A day later, they reached the Southern Reach building. The swamp had crept up to the courtyard and seeped across the tiles, pushed up against the concrete steps leading inside. Storks and ibises had built nests on a roof that looked half caved in. The evidence of a fire that had burned itself out inside the building, somewhere near the science department, showed in scorch marks on the outer walls. From afar, they could see no signs of human life. No shadow of the people Grace had known there. Behind them lay the holding pond and the scrawny pine strung with lights, now two feet taller than when Ghost Bird had last seen it.

By mutual unspoken decision, they halted at the edge of the building. From there, a gash in the side showed them three floors of empty, debris-strewn rooms, and a greater darkness within. They stood for a moment, hidden by the trees, and peered at those remains.

Grace could not sense the way the building slowly took one breath and then another, the way it sighed. She could not sense the echo at the heart of the Southern Reach that told Ghost Bird that this place had built its own ecology, its own biosphere. To disturb that, to enter, would be a mistake. The time for expeditions was over.

They did not linger, look for survivors, or do any of the other usual or perhaps foolish things that they could have done.

But now came the crucible, now came the test.

“What if there is no world out there? Not as we know it?

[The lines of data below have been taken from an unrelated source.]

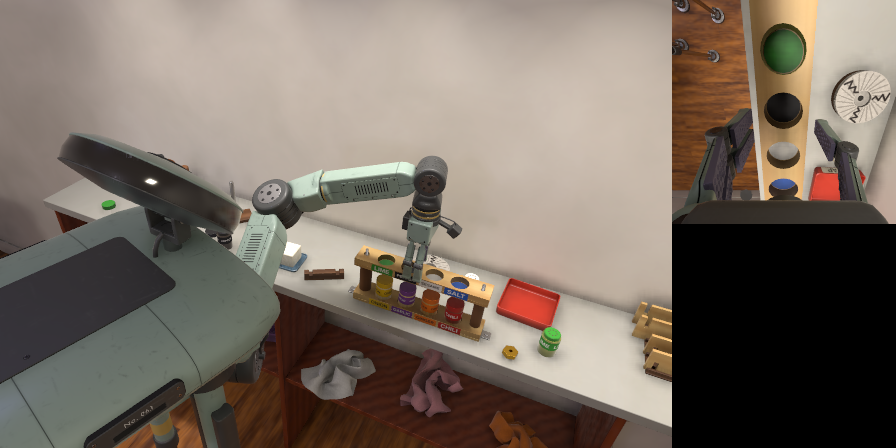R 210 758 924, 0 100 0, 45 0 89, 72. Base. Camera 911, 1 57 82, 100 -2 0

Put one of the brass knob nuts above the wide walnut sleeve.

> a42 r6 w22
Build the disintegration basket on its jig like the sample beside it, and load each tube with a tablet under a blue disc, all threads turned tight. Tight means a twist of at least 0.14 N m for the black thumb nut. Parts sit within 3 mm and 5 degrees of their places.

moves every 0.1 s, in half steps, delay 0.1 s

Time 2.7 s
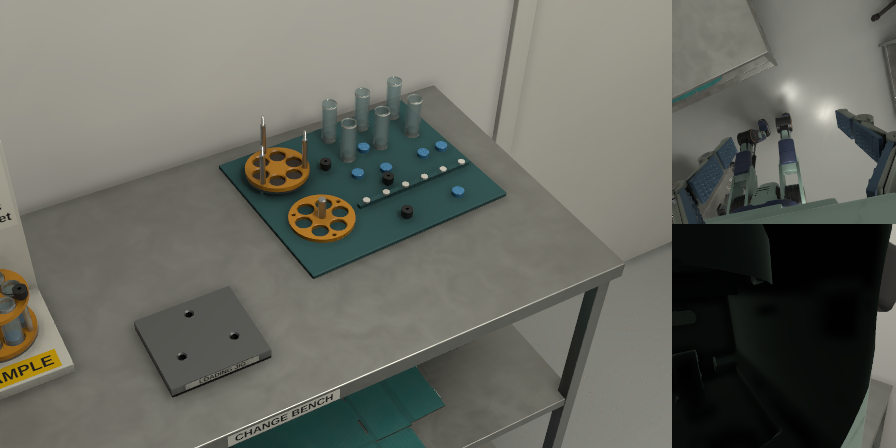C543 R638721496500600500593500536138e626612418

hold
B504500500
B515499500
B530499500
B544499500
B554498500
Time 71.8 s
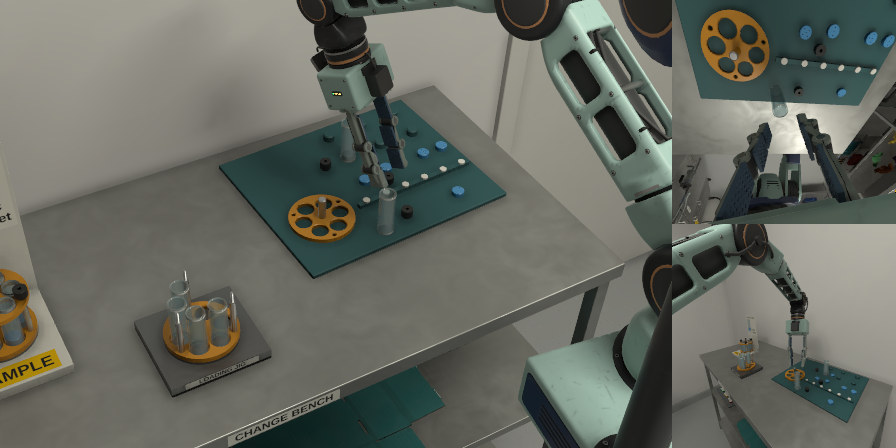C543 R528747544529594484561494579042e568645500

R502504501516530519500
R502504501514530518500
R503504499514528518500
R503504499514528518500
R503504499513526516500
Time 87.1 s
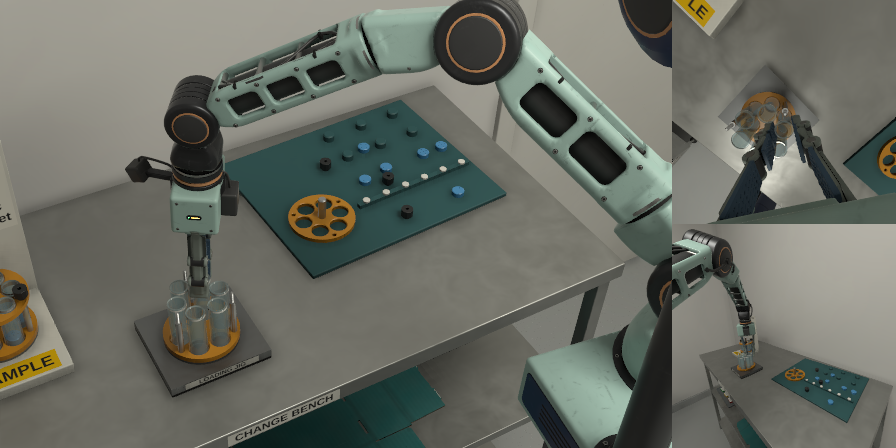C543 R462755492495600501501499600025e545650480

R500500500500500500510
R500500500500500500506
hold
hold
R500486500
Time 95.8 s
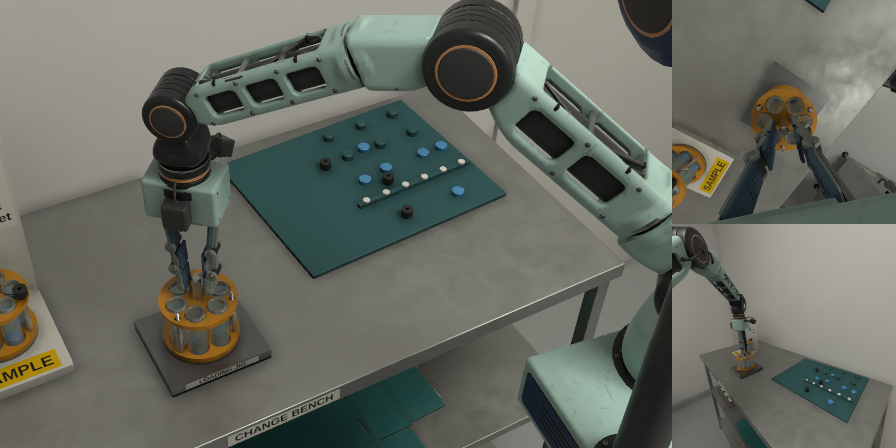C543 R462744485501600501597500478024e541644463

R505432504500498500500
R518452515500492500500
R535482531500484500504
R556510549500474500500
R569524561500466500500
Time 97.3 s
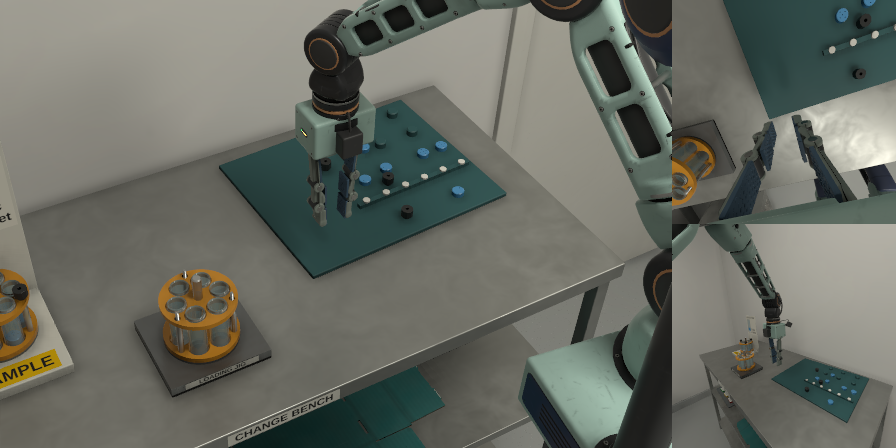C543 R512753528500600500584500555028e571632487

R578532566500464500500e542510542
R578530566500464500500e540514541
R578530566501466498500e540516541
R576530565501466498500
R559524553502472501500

Or no way out to the world?” Grace saying this, while existing in that moment in a world that was so rich and full.

“We’ll know soon enough,” Ghost Bird said, and took Grace’s hand for a moment, squeezed it.

Something in Ghost Bird’s expression must have calmed her, for Grace smiled, said, “Yes, we will. We’ll know.” Between them, they might know more than any person still living on Earth.

It was just an ordinary day. Another ordinary summer day.

So they walked forward, throwing pebbles as they went, throwing pebbles to find the invisible outline of a border that might not exist anymore.

They walked for a long time, throwing pebbles at the air.